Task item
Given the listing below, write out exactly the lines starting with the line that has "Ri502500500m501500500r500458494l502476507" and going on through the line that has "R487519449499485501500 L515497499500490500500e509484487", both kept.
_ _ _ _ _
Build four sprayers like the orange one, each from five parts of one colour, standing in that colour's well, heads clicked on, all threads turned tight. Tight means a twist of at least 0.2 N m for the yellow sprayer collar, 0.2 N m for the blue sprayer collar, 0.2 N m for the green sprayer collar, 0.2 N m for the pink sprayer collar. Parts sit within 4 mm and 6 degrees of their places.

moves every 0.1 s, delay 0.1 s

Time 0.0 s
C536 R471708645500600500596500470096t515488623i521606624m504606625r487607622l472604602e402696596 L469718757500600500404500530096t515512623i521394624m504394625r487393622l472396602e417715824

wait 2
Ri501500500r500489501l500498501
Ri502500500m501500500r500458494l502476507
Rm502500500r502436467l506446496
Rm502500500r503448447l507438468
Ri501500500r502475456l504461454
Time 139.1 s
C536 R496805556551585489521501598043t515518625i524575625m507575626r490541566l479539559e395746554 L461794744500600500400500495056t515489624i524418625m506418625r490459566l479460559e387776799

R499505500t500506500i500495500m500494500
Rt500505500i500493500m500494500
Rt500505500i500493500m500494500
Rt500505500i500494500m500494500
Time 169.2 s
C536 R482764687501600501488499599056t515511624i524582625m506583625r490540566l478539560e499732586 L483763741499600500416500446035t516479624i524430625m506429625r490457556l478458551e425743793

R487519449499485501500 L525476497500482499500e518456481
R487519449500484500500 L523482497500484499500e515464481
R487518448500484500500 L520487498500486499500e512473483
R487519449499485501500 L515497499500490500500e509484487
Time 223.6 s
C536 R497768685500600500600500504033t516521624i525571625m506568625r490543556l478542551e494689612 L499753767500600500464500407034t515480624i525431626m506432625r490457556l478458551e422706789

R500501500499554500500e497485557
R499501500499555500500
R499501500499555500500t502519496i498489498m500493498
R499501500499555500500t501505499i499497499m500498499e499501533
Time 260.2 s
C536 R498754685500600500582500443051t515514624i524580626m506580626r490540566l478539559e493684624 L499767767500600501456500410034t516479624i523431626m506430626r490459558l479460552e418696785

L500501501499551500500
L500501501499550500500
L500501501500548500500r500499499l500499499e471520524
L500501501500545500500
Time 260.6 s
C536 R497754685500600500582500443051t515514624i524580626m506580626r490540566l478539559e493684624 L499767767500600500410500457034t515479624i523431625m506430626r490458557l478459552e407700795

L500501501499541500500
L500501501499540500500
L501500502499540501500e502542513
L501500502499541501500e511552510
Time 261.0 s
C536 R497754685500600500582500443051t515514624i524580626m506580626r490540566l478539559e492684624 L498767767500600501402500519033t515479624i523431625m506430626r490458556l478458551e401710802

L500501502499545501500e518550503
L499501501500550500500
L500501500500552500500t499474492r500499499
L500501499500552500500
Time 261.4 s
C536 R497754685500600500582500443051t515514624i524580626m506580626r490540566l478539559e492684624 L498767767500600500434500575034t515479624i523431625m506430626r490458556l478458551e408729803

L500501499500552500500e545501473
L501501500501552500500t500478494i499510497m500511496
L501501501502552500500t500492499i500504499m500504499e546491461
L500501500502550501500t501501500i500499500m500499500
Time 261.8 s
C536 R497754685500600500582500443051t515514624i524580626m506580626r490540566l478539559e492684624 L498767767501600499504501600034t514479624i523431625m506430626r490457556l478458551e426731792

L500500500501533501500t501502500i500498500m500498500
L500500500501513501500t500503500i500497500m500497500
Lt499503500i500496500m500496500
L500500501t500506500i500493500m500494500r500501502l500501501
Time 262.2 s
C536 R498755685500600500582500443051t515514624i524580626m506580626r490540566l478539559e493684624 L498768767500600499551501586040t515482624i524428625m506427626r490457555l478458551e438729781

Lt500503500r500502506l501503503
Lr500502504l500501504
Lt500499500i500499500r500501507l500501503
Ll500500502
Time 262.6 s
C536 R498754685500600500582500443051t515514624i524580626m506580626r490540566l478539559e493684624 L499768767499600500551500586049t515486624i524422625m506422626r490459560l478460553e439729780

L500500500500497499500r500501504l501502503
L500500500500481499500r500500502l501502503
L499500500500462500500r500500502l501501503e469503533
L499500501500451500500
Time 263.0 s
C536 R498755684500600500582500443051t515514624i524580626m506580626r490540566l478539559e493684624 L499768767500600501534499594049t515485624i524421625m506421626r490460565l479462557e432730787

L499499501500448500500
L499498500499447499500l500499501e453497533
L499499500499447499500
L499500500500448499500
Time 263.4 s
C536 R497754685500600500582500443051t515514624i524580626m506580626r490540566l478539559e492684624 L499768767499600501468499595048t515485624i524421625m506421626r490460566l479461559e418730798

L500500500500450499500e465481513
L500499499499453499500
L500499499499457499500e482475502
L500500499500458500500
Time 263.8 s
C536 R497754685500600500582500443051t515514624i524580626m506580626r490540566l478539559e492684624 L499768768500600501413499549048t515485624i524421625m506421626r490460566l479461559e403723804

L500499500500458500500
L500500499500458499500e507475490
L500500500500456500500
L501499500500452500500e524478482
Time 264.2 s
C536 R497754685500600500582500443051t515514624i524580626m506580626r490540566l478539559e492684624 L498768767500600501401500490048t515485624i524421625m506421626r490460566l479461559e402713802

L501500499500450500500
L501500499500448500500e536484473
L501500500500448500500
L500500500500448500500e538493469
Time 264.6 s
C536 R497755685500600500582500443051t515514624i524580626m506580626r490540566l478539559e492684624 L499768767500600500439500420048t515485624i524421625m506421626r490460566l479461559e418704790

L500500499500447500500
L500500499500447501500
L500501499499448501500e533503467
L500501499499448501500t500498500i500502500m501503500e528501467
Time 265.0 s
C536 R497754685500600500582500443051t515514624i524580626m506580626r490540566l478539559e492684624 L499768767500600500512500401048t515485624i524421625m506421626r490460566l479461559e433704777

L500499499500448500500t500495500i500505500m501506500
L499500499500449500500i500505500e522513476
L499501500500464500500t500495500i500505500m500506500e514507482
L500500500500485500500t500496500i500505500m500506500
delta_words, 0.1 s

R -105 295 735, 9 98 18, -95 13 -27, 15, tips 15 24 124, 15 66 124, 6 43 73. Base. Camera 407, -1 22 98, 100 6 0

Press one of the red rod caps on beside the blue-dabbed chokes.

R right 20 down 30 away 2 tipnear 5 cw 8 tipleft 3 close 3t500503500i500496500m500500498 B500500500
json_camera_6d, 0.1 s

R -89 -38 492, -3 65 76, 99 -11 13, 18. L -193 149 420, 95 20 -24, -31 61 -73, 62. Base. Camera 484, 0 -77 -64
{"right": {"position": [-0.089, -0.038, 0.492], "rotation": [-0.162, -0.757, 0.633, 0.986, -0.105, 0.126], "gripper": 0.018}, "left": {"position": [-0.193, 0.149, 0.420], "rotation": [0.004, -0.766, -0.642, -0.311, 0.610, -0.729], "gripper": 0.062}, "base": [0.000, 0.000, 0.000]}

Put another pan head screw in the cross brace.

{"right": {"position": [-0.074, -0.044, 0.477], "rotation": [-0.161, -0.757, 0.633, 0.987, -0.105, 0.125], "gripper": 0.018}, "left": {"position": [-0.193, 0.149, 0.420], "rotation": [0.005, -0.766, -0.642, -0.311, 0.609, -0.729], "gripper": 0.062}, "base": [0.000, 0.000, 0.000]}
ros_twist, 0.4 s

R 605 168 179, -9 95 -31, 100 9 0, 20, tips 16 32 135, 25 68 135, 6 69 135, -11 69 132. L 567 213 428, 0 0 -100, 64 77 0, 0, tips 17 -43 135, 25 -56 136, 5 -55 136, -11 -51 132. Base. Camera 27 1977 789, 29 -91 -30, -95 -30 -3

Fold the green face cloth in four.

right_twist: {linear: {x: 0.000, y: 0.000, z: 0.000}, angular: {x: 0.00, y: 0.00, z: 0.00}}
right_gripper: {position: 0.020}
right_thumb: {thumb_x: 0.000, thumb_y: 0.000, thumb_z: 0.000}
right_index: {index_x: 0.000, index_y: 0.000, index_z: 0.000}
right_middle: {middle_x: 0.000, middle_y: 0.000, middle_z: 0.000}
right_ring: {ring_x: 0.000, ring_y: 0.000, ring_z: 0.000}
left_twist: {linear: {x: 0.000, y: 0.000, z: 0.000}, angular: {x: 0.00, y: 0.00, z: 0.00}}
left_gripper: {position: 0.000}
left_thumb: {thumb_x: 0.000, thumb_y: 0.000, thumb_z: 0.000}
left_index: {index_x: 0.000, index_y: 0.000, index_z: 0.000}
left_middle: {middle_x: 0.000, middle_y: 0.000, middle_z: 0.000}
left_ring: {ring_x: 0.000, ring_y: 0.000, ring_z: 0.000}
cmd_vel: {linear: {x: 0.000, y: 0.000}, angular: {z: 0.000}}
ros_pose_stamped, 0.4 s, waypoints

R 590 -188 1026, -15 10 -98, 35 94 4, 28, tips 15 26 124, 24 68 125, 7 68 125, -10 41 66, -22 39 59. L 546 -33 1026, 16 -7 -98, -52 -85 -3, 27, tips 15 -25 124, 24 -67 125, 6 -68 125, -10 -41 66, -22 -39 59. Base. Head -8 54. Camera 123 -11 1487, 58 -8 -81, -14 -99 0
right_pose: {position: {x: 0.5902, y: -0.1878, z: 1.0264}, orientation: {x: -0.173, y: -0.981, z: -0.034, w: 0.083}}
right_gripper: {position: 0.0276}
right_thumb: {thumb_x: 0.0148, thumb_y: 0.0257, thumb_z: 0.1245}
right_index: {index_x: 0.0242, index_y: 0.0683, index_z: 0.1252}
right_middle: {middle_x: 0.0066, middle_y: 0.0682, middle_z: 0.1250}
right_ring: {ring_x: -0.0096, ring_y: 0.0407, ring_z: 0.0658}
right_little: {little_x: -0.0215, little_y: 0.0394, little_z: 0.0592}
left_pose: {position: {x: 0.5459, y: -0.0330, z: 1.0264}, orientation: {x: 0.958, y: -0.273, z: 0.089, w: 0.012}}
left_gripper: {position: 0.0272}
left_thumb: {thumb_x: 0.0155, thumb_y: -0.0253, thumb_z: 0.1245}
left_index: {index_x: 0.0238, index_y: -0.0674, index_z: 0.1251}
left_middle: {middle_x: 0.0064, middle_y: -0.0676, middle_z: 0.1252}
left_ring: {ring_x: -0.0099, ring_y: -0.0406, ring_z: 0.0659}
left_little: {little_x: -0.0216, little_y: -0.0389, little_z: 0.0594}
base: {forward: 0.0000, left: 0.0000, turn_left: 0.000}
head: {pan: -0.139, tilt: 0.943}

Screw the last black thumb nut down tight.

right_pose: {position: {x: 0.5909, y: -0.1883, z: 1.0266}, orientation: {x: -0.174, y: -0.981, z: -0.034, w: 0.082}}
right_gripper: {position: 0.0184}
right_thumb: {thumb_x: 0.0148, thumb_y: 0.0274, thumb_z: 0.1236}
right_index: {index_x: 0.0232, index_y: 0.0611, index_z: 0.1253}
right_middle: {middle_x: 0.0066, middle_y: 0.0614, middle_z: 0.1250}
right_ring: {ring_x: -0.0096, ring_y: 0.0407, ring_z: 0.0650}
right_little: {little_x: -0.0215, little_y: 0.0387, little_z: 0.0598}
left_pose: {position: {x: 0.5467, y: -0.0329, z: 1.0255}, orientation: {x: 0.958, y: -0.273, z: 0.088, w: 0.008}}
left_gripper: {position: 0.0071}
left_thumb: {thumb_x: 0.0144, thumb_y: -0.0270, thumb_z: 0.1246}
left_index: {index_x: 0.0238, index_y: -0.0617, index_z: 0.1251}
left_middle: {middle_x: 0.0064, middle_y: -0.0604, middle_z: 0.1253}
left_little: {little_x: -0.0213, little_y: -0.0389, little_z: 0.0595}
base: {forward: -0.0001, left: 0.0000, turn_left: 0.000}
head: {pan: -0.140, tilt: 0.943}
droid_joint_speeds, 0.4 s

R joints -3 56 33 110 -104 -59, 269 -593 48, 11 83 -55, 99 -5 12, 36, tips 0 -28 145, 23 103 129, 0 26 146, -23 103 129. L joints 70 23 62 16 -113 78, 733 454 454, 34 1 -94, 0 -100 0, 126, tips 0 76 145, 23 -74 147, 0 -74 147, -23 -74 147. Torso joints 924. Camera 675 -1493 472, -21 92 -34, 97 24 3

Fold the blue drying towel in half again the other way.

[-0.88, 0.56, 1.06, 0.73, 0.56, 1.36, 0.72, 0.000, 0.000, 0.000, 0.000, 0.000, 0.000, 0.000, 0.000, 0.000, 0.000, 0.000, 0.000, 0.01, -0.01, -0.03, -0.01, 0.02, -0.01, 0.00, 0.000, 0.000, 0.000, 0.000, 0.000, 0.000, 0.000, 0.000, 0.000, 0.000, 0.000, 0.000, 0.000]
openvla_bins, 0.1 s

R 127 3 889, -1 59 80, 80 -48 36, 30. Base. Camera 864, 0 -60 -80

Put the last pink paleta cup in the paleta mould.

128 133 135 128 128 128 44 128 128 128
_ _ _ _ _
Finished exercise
Ri502500500m501500500r500458494l502476507
Rm502500500r502436467l506446496
Rm502500500r503448447l507438468
Ri501500500r502475456l504461454
Time 139.1 s
C536 R496805556551585489521501598043t515518625i524575625m507575626r490541566l479539559e395746554 L461794744500600500400500495056t515489624i524418625m506418625r490459566l479460559e387776799

R499505500t500506500i500495500m500494500
Rt500505500i500493500m500494500
Rt500505500i500493500m500494500
Rt500505500i500494500m500494500
Time 169.2 s
C536 R482764687501600501488499599056t515511624i524582625m506583625r490540566l478539560e499732586 L483763741499600500416500446035t516479624i524430625m506429625r490457556l478458551e425743793

R487519449499485501500 L525476497500482499500e518456481
R487519449500484500500 L523482497500484499500e515464481
R487518448500484500500 L520487498500486499500e512473483
R487519449499485501500 L515497499500490500500e509484487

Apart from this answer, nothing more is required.